Caution should be exercised when methylergonovine maleate is used concurrently with beta-blockers. Concomitant administration with beta-blockers may enhance the vasoconstrictive action of ergot alkaloids.

Anesthetics

Anesthetics like halothane and methoxyflurane may reduce the oxytocic potency of methylergonovine maleate.

Glyceryl trinitrate and other antianginal drugs

Methylergonovine maleate produces vasoconstriction and can be expected to reduce the effect of glyceryl trinitrate and other antianginal drugs.

No pharmacokinetic interactions involving other cytochrome P450 isoenzymes are known.

Caution should be exercised when methylergonovine maleate is used concurrently with other vasoconstrictors, ergot alkaloids, or prostaglandins.

Carcinogenesis, Mutagenesis, Impairment of Fertility

No long-term studies have been performed in animals to evaluate carcinogenic potential. The effect of the drug on mutagenesis or fertility has not been determined.

Pregnancy

Use of Methylergonovine Maleate is contraindicated during pregnancy because of its uterotonic effects (seeINDICATIONS AND USAGE).

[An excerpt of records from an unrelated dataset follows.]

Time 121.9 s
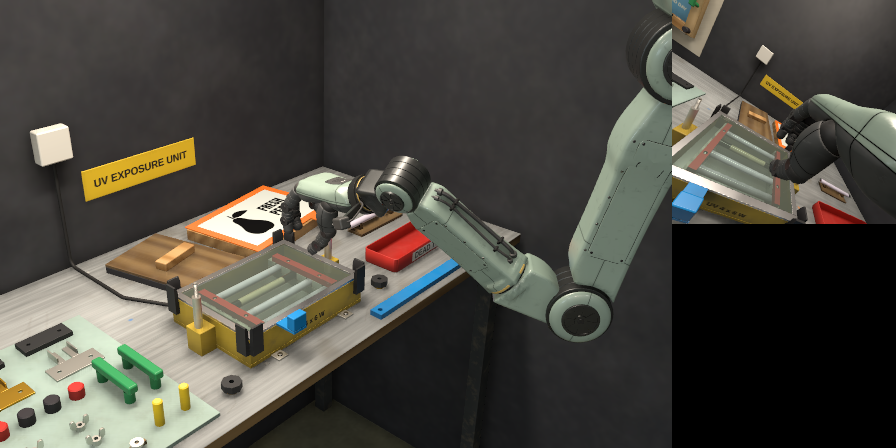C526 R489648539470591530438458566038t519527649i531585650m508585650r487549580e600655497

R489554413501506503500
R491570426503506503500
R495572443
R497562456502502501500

Animal reproductive studies have not been conducted with methylergonovine maleate. It is not known whether methylergonovine maleate can cause fetal harm or can affect reproductive capacity.

Labor and Delivery

The uterotonic effect of methylergonovine maleate is utilized after delivery to assist involution and decrease hemorrhage, shortening the third stage of labor. Caution should be exercised during the second stage of labor. The necessity for manual removal of a retained placenta should occur only rarely with proper technique and adequate allowance of time for its spontaneous separation.

Nursing Mothers

Mothers should not breast-feed during treatment with methylergonovine maleate and at least 12 hours after administration of the last dose. Milk secreted during this period should be discarded. Methylergonovine maleate may produce adverse effects in the breast-feeding infant. Methylergonovine maleate may also reduce the yield of breast milk.

Pediatric Use

Safety and effectiveness in pediatric patients have not been established.

Geriatric Use

Clinical studies of methylergonovine maleate did not include sufficient number of subjects aged 65 and over to determine whether they respond differently from younger subjects. Other reported clinical experience has not identified differences in response between the elderly and younger patients. In general dose selection for an elderly patient should be cautious, usually starting at the low end of the dosing range, reflecting the greater frequency of decreased hepatic, renal, or cardiac function, and of concomitant disease or other drug therapy.

Hepatic Impairment

No studies have been performed in subjects with hepatic impairment. Methylergometrine is mostly eliminated by hepatic metabolism and excretion. Use with caution in patients with hepatic impairment.

Renal Impairment

No studies have been performed in subjects with renal impairment. Renal excretion contributes to the elimination of methylergometrine and its metabolites. Use with caution in patients with renal impairment.